The mystery would be cleared in the evening, when all the girls in the compound would run to the bonfire Mr Sicharam would have lighted to get rid of his old, darkish, shriveled plants. And the real fun, as I was led to the centre of activity, would be when the girls would frantically search the ground to fish out some small potatoes that the planter had left behind. They would bury the tuber in the ashes of the bonfire, and after some time would retrieve them to share some of their hot, roasted booty with me.
I would stand, stare and enjoy that manna from the wilderness, and love the warmth radiating from that fire in the cool twilight, and watch with amazement as it would spit out wonderful sparks of flame all flying skywards. Meanwhile the girls would throw pieces of sticks into the flame, and soon we would hear the crackling sound as the wood got consumed by the fire. Rounding up that scene was that ephemeral, mysterious, swirling smoke rising from that warm bonfire in that corner of the garden, and the mirth and giggle of those friends who were always close by to hold me gently by my shoulders.
And the magic of it all, that would last a lifetime, would be that timid, westerly fading twilight bathing that huge garden, plunged into a typical earthen smell of freshly turned darkish topsoil, while that unforgettable cool breeze kept blowing gently on the land from the mysterious east beyond, caressing and impregnating the sensitive skin and mind of a three-year old child with all sorts of wonderful memories.

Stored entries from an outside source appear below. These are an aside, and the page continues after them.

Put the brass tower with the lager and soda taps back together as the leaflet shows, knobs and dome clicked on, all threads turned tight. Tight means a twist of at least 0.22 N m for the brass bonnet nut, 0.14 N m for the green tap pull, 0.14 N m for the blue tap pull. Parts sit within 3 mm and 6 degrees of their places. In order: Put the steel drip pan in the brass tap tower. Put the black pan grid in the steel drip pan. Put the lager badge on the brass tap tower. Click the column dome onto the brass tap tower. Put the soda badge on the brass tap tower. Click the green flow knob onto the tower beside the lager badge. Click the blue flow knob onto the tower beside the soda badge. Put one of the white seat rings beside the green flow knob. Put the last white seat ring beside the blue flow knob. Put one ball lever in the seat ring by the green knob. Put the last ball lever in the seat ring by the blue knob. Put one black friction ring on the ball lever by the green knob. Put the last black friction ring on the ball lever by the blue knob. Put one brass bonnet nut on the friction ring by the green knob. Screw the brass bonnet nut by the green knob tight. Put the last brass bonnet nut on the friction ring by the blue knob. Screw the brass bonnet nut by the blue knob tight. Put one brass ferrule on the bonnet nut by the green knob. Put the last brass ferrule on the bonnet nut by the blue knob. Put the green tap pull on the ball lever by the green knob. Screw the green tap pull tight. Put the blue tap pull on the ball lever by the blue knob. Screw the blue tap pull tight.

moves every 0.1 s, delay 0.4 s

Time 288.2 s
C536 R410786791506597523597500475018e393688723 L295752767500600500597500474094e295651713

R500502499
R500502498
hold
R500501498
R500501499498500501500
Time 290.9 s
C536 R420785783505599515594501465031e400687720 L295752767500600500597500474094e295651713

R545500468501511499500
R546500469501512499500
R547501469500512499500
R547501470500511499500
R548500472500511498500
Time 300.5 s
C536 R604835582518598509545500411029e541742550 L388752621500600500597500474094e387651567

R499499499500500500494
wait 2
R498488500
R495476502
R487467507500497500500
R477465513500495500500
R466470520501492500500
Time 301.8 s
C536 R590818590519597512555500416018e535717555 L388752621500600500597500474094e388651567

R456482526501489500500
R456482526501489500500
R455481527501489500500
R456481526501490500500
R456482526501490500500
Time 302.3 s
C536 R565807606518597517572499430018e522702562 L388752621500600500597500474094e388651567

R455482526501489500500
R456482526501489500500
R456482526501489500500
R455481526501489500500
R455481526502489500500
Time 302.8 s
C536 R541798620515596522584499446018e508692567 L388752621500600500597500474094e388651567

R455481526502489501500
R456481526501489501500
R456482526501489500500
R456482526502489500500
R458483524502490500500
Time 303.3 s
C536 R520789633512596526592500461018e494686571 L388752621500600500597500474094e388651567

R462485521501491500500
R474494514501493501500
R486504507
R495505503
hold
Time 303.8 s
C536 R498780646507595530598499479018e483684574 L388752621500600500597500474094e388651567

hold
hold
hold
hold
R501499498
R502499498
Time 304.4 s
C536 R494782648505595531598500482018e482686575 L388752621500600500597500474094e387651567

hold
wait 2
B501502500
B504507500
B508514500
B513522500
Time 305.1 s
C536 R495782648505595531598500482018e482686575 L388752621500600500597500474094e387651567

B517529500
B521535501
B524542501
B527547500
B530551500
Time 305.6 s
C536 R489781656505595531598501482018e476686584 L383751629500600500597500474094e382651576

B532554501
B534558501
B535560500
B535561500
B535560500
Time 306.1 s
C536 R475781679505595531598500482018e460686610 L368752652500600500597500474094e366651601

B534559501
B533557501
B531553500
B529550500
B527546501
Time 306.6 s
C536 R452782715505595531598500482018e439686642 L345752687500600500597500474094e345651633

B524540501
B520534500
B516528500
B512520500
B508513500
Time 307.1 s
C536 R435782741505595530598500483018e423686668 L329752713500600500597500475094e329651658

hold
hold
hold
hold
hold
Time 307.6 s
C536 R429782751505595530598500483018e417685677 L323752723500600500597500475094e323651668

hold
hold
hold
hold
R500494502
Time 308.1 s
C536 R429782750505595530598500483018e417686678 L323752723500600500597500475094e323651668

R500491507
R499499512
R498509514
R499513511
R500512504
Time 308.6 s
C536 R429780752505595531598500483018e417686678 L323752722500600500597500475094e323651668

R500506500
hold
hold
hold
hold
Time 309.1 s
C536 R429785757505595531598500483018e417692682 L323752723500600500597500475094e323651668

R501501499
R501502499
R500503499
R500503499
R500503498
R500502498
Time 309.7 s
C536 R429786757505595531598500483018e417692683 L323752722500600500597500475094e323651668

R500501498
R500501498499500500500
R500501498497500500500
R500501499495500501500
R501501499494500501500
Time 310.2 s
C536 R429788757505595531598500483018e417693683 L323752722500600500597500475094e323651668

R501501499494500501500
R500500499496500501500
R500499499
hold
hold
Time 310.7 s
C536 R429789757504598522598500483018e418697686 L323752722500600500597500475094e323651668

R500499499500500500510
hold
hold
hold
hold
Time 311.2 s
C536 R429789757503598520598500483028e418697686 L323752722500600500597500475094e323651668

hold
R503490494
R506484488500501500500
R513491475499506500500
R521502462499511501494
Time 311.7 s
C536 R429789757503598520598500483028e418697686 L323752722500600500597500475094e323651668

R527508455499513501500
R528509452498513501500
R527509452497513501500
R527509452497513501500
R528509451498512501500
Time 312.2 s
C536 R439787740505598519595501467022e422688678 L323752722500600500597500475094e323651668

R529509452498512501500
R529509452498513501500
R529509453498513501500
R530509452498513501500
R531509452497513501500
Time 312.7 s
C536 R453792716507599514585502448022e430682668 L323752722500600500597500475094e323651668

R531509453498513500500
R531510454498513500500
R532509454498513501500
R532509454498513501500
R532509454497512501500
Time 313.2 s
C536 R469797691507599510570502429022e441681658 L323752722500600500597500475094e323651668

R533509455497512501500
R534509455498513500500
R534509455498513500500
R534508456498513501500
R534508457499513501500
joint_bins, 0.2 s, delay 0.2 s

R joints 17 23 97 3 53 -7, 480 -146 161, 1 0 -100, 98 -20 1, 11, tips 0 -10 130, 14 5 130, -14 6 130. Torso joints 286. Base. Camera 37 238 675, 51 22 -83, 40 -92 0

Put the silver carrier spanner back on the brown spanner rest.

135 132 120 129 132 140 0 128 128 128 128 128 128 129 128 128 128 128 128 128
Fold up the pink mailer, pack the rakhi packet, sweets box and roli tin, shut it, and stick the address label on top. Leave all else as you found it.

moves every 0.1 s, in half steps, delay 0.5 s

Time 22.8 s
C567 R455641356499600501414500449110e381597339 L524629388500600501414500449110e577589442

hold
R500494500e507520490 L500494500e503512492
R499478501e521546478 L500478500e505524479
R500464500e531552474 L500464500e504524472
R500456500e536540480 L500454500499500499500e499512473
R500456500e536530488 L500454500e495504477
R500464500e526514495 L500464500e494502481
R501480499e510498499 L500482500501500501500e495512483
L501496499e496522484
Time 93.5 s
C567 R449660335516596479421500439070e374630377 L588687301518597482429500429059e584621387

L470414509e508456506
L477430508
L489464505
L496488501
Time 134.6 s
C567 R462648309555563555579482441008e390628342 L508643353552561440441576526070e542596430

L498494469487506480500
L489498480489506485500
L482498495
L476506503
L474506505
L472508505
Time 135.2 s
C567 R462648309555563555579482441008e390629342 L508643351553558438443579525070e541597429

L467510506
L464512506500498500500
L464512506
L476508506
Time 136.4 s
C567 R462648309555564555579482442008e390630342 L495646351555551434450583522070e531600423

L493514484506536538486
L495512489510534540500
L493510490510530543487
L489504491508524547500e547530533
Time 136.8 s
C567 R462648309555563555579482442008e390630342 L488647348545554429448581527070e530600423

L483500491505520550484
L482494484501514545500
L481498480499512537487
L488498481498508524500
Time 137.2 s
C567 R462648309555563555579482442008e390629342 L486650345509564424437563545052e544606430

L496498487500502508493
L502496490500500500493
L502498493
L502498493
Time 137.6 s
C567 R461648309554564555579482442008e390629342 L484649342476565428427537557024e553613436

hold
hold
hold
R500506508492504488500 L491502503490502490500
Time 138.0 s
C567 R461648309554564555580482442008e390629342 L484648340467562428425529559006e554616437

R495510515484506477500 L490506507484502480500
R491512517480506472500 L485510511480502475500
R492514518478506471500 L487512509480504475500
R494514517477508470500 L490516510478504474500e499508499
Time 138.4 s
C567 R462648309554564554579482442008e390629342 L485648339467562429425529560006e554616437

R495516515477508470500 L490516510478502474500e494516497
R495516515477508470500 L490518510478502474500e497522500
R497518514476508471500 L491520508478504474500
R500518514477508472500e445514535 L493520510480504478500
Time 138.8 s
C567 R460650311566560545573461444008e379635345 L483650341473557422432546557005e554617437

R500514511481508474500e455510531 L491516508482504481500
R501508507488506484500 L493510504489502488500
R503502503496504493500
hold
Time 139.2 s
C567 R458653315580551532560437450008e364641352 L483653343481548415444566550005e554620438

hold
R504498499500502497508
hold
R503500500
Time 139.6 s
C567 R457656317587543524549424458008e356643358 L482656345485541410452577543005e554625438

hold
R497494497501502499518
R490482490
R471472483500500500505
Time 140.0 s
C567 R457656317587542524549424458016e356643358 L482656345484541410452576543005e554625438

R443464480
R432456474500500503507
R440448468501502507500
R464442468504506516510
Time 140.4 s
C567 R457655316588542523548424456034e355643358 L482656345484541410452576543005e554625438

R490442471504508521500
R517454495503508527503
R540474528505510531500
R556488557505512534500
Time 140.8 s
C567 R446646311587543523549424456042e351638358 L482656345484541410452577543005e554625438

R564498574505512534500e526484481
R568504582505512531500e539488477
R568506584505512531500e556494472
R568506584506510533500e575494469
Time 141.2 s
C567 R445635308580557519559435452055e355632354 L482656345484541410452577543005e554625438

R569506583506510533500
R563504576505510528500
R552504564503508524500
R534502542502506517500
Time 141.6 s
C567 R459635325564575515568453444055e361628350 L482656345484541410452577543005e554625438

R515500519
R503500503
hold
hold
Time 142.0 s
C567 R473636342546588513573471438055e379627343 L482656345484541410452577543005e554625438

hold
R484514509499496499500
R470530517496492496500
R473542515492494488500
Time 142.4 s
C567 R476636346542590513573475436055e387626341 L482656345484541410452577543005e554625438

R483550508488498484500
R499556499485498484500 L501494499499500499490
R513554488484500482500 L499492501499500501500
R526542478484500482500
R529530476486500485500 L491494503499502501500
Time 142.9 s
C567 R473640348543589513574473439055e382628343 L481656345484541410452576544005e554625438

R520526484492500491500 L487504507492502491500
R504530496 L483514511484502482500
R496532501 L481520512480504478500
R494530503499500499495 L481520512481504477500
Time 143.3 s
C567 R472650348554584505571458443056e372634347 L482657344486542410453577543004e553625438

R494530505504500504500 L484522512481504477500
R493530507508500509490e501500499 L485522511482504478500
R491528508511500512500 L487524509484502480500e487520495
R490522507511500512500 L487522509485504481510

And what to say of those swallows which would invite themselves to the party; they would be chirping, hopping and hovering on the freshly upturned soil, competing for some small, fragile flies, moths or slithering worms in the ground, while flying and battling in that cool unforgettable dusk, as it gradually settled as a grey mantle on the land.
It was, for a child, the greatest wonder.
Years later, I would visit “Tantine Marazine” and her family on many occasions; the eldest two daughters would had married and moved home, never to be seen again. I would stand under her verandah, with my hands hanging in my short’s pockets, and look eastwards with nostalgia. Our house had been pulled down; the garden was still there – and so also the ever faithful Mr Sicharam. My eyes would search for that vast potato field, that bonfire and its mysterious smoke, those swarms of swallows. I would try to relive that magic of that easterly breeze, of that wonderful dusk with its slanting, filtered sun rays bathing the garden, and those girlish, childish giggles of yesteryears. They were no more. Only the memory lives on.
Then I knew that on the east side of Duperre street, there once lived a lucky young prince sometime in the past.